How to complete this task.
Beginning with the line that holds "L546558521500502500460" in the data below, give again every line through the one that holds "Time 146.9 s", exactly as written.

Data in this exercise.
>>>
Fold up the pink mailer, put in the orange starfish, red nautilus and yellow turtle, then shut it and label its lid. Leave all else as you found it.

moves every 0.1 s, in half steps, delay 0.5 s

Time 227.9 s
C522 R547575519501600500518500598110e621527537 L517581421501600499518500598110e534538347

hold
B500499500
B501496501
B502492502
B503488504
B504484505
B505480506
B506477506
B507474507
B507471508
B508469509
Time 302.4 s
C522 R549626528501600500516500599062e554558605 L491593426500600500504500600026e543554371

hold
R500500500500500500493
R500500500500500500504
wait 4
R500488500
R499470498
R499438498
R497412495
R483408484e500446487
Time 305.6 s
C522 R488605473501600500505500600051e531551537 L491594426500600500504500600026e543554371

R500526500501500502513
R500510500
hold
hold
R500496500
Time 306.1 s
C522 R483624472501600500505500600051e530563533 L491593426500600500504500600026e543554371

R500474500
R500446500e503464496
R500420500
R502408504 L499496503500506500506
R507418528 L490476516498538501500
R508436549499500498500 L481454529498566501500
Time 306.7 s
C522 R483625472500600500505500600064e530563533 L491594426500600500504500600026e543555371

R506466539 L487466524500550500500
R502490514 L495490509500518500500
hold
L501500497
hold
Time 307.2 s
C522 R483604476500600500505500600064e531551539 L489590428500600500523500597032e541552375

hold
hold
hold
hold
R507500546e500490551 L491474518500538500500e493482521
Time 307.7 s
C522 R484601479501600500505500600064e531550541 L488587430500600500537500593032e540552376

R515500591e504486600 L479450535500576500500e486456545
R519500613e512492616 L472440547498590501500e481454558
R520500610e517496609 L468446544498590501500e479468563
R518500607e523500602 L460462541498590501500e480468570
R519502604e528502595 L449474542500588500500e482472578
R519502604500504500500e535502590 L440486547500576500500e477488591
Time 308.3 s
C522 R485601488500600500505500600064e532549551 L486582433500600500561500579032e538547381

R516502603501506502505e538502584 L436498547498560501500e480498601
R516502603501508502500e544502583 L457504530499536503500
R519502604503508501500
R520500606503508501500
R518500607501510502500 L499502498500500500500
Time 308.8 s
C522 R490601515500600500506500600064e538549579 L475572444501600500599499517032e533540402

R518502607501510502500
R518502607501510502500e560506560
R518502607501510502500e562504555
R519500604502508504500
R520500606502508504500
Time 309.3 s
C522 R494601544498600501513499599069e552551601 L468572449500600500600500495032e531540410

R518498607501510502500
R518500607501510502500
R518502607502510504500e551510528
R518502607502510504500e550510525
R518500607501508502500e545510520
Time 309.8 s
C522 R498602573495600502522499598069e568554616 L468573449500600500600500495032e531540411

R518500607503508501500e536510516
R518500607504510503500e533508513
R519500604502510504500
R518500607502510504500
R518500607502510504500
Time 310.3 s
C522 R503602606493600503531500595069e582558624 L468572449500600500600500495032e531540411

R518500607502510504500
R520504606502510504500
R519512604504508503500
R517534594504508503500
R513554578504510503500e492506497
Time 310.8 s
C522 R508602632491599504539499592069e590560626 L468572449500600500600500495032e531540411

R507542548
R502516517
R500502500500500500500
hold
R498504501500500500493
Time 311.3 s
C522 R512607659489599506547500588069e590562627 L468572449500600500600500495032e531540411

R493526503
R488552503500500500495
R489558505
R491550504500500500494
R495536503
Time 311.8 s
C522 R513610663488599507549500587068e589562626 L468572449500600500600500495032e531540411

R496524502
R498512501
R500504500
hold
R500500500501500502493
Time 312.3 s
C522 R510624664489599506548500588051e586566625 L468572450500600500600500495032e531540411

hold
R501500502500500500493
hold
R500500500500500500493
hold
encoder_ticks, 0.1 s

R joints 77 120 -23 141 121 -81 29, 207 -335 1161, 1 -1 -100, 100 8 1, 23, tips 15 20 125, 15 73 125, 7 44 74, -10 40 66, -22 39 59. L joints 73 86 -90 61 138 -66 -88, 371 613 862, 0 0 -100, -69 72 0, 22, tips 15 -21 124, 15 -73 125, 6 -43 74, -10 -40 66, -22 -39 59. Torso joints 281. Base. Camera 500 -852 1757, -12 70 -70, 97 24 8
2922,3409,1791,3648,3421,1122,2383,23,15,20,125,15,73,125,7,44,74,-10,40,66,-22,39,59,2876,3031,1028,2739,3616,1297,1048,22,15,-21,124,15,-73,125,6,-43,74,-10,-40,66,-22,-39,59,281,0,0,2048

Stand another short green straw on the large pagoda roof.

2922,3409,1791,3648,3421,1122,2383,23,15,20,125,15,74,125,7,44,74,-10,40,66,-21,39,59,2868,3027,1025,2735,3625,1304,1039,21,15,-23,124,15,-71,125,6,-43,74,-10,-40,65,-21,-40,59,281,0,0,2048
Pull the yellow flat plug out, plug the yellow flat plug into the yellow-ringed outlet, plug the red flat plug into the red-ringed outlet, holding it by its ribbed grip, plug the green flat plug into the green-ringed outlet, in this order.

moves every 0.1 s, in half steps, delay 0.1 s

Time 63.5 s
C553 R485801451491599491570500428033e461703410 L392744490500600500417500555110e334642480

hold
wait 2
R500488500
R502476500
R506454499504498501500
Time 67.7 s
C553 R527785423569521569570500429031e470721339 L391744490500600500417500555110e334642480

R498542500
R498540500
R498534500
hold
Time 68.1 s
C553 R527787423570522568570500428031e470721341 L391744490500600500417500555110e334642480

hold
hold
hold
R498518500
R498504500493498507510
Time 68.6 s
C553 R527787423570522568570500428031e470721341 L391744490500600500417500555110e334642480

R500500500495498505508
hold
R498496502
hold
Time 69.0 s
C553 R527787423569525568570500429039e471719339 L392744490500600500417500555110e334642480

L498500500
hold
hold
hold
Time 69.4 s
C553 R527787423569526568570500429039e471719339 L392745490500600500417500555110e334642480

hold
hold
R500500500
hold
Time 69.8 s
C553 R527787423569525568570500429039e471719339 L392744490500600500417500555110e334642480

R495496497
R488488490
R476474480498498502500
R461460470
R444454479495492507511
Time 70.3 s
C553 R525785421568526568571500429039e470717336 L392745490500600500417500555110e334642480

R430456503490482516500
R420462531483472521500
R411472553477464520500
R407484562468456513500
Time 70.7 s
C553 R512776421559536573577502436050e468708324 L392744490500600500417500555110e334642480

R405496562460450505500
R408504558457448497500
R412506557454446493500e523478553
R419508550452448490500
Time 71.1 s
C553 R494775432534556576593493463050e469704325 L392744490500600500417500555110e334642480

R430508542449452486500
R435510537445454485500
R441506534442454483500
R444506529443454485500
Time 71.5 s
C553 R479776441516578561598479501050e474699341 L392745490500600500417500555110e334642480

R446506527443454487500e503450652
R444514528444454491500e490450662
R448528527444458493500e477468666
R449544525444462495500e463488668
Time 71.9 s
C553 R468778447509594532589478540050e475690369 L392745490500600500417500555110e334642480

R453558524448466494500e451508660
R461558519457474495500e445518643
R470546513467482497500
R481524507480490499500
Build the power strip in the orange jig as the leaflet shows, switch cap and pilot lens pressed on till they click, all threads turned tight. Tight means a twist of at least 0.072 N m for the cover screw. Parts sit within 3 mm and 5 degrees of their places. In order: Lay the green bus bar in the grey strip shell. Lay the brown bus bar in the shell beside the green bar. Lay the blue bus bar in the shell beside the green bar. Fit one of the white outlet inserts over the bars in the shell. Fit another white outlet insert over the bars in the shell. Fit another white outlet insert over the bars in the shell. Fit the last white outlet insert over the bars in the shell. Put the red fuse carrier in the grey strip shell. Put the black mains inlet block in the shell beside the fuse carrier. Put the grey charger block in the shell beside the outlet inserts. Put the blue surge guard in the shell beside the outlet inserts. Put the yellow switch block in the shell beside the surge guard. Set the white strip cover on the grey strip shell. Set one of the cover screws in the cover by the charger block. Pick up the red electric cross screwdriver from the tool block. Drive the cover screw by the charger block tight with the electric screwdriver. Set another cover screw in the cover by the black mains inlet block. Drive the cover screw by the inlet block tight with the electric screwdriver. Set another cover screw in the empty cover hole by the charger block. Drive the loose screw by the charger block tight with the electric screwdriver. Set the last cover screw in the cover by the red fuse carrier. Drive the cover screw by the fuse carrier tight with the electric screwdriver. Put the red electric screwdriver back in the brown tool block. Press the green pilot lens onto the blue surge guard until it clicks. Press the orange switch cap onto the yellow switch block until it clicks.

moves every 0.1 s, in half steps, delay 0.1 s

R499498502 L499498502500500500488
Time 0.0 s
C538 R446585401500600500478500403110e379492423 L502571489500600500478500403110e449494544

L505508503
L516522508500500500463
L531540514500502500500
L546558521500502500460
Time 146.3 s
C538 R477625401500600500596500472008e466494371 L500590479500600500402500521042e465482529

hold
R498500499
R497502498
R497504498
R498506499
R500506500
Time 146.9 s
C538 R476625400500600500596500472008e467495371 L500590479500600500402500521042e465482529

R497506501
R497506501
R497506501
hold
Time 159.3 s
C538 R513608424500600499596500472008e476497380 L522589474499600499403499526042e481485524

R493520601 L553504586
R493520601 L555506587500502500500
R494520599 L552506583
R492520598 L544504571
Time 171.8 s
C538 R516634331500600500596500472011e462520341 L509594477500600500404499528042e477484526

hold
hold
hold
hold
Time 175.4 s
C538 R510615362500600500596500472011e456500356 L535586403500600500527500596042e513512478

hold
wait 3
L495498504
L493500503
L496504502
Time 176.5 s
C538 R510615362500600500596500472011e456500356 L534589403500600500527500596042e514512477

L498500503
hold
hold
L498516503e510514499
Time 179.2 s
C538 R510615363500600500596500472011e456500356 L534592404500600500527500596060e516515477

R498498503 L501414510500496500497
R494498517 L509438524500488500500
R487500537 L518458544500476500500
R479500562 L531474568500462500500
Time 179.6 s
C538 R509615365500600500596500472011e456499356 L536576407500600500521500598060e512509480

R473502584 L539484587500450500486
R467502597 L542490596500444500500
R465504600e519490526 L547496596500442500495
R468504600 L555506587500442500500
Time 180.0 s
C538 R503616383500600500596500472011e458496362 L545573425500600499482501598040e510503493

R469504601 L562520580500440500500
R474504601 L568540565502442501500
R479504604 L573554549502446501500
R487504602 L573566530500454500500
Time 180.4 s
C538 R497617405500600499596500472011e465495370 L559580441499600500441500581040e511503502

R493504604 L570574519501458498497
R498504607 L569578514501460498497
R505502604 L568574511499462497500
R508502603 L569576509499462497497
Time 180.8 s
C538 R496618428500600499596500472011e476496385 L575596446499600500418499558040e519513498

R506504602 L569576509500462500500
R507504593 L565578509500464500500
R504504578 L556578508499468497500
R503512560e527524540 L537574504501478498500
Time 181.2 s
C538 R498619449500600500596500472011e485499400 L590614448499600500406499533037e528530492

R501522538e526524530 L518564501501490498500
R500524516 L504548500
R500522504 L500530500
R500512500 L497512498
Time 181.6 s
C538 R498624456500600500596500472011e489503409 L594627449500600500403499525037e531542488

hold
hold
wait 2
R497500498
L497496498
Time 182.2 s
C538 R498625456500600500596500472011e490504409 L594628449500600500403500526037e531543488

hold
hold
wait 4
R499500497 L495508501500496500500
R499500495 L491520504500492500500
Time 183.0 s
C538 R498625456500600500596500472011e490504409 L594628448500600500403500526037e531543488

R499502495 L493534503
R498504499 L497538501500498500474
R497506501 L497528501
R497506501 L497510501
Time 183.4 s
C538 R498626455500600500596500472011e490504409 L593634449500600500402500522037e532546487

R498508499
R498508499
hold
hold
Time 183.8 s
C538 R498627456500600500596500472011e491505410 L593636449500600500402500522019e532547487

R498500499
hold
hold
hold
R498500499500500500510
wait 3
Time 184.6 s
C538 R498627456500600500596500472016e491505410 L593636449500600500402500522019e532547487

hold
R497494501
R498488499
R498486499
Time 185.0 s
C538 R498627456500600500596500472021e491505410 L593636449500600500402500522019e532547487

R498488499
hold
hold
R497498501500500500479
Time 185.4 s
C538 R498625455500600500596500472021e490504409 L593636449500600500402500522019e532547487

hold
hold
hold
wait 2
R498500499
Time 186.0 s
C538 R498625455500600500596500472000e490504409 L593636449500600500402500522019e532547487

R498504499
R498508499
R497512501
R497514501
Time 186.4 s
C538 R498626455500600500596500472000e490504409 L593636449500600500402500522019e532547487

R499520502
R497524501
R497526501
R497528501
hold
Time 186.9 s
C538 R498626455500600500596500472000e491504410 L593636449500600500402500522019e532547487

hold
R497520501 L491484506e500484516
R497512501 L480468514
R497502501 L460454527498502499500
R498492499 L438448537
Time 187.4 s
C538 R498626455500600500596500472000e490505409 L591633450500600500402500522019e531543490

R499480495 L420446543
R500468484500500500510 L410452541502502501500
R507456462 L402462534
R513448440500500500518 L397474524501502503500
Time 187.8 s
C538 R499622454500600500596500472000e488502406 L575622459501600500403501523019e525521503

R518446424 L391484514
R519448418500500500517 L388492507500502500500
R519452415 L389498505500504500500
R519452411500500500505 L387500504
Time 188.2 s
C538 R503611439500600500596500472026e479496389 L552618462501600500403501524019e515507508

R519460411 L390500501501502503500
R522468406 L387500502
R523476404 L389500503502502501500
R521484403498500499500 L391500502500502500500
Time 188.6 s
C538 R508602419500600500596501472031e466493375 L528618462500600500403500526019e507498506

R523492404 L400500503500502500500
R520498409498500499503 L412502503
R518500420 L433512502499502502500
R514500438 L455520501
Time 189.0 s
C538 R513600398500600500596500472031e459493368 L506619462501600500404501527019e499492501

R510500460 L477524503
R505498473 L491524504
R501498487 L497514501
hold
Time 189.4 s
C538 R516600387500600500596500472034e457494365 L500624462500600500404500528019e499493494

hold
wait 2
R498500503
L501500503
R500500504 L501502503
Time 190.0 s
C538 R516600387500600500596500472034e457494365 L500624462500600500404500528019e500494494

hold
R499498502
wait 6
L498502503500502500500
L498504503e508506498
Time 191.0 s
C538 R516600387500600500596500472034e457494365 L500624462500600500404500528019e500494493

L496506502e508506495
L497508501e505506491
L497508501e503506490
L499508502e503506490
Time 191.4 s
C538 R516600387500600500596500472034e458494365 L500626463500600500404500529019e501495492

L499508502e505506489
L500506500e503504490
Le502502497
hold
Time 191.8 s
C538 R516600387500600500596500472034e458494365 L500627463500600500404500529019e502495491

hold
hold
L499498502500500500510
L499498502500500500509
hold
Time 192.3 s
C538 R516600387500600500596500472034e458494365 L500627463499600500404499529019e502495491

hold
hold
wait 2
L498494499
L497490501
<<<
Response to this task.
L546558521500502500460
Time 146.3 s
C538 R477625401500600500596500472008e466494371 L500590479500600500402500521042e465482529

hold
R498500499
R497502498
R497504498
R498506499
R500506500
Time 146.9 s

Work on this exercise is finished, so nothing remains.